Coronary artery disease generally presents in three ways - angina, a heart attack or sudden death - but the underlying problem is the same in each case: narrowings or blockages have developed in the arteries which take blood to the heart muscle. This can starve the heart muscle of oxygen.
When the presentation is angina enough blood gets through at rest but, when the heart is stressed and needs more oxygen, not enough can get past the narrowed areas and the heart muscle cries out for a rest. The angina pain that it produces is protective and generally makes a person stop so that the heart has a chance to catch up. It takes a significant amount of work to digest a meal so angina can sometimes be brought on more easily after eating as the heart has to work harder with the exercise.
The coronary arteries are not inert and their calibre can change during the day. This means that as well as fixed narrowings, any spasm or contraction of the artery can make the effect worse. Typically this is seen when someone goes out in cold weather or a wind and their exercise capacity before the angina comes on is lessened.
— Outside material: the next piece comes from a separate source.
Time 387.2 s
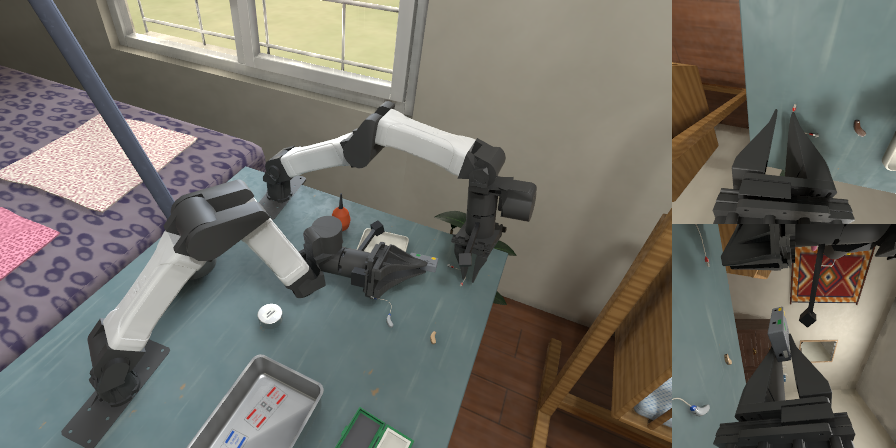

It is also the reason people can develop anginal pains whilst tense or emotional.
Single, double and triple vessel coronary artery disease
Personally, I do not like the terms single, double and triple vessel coronary artery disease and find they can be confusing. It would perhaps be better to talk about single, double and triple system disease, because the terms do not refer to the number of individual vessels diseased but rather how many of the three systems are affected.
Single vessel disease
It is possible for a patient to have two narrowings in the left anterior descending artery (LAD) system and receive three heart bypasses to correct the situation and yet remarkably that patient would be defined as having single vessel disease! What is more, the definition single vessel disease would be correct.
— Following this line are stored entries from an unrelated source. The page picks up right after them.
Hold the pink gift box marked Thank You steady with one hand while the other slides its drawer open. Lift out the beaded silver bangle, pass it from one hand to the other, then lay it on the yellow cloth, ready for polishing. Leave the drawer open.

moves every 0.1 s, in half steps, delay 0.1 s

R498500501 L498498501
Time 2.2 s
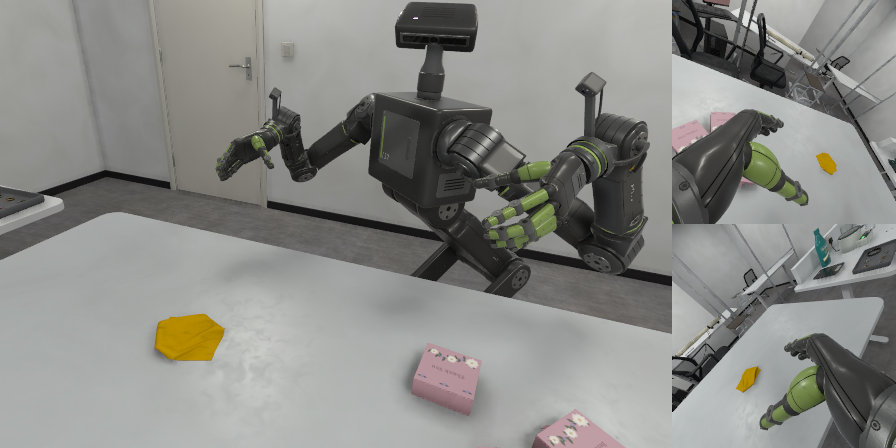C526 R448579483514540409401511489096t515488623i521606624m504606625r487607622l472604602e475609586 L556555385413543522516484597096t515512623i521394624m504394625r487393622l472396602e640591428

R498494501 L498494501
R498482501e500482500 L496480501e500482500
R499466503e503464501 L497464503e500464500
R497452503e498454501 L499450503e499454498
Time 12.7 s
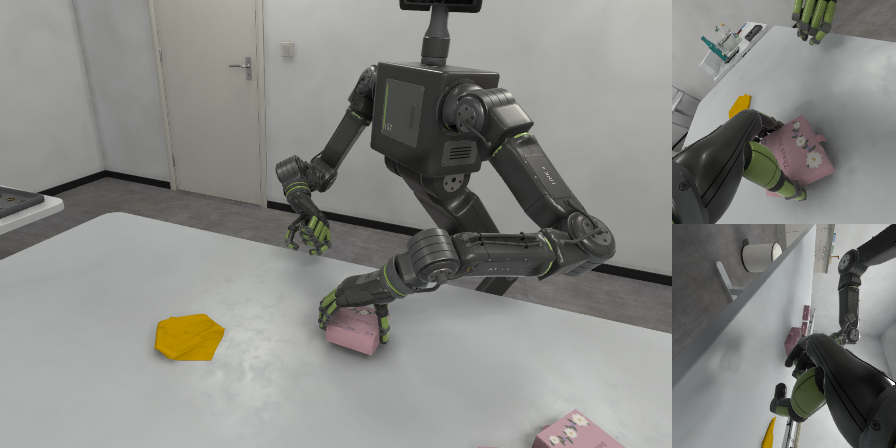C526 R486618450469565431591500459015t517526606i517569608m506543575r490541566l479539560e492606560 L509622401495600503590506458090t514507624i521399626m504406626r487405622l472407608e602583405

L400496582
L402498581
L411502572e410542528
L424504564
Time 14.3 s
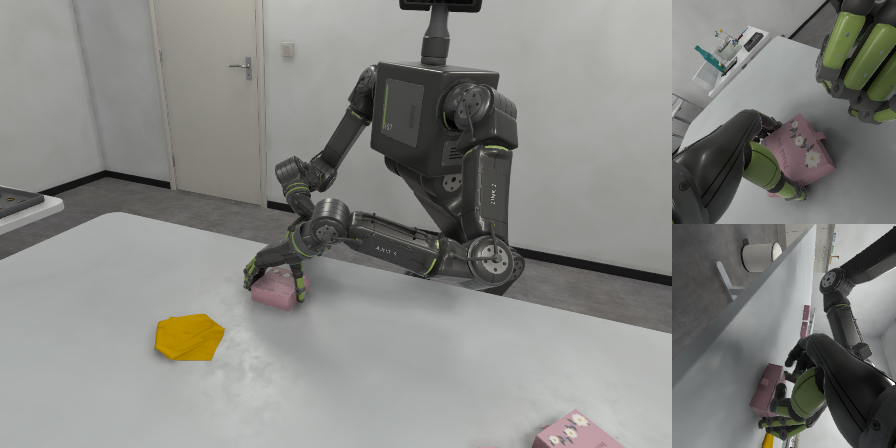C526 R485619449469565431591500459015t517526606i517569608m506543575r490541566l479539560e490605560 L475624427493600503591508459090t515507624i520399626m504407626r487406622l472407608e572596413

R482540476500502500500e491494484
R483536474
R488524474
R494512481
The reason we use these terms with regards to patient's anatomy is that they have a predictive value in calculating what the future holds for an individual. Triple system disease carries a worse outlook than double system disease - which is usually worse than single system disease.
The number of bypasses a patient receives depends, not only on the number of narrowings present, but also where these obstructions lie. If there is a narrowing at an important branching in a vessel then it may be necessary to do two bypasses, one to each branch, to get blood past the obstruction.
If that same narrowing were slightly further upstream then it may well be that a single bypass would perfuse both branches. The number of bypasses, therefore, does not necessarily reflect the risk of the operation. The aim of surgery is to get blood flowing freely to all areas of the heart. If that is achieved then the heart will be happy whether it takes one or five bypasses.